The blonde smiled. “You think not?” She stepped to a rack and pulled out a pink top like the one in the window. Holding it up against Molly, she grinned mischievously. “Wrong. It’s perfect on you.”
Molly glimpsed the price tag and nearly fainted. It was almost forty dollars. She’d spent less than two hundred of the thousand dollars she’d brought with her from Portland, but even so, blowing forty bucks on something so frivolous wasn’t wise. Fingering the knit, she thought of a time in the not-so-distant past when she’d have spent three times more without blinking. She had Rodney to thank for her present financial straits.
Oh, how that burned. And suddenly she wanted that pink top beyond all reason.
“It’s a little expensive,” she said.
The clerk laughed. “Not at the prices these days. Live a little. At least try it on.”
Molly couldn’t resist. She grinned and stripped off her parka. When the other woman saw her clothes, she raised her eyebrows. “Have you lost weight?”
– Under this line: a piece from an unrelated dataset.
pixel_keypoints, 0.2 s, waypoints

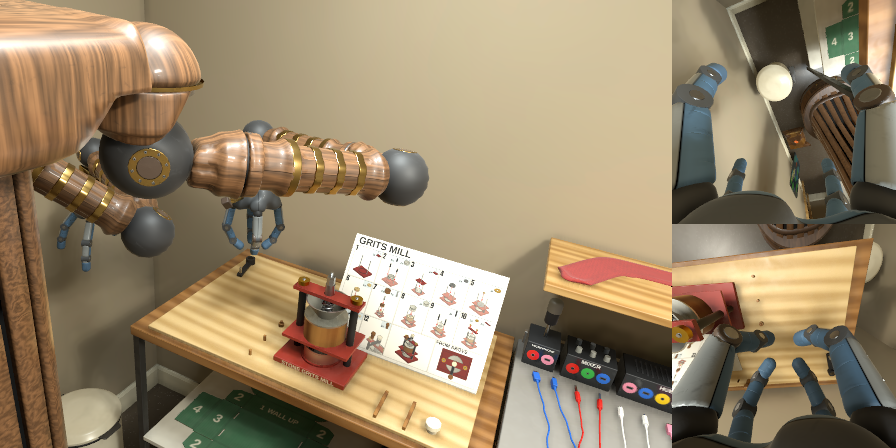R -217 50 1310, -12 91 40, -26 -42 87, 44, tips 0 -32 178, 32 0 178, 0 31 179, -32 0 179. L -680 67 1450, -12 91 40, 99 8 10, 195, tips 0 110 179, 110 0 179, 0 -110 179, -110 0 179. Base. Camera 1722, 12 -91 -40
For a moment, Molly couldn’t think why she asked. Then she glanced down. Her khaki slacks hung from her hips like tent canvas, and her blouse could have served as a maternity smock. “Yeah, I have,” she lied. “Nothing fits right anymore.”
“We have a huge sale going,” the clerk said with a mischievous wink. Before Molly could protest, she was descending on a rack of jeans. “Aren’t these darling?” she said as she turned to assess Molly’s size. She drew out a pair of pants. “These are half off.”
A fifty-percent discount was a really great deal if one had the money to take advantage of it. Molly didn’t. She kept telling herself that as the clerk herded her to a dressing room. Leaving the door ajar while Molly changed, the woman kept bringing different outfits for her to try on.
“This would look marvelous on you,” she said. Or, “This is so you!”
“I really can’t afford a new wardrobe right now,” Molly kept insisting, not sure who she was trying to convince, the clerk or herself.
“Any woman who loses that much weight owes herself a whole new look!” was the clerk’s retort.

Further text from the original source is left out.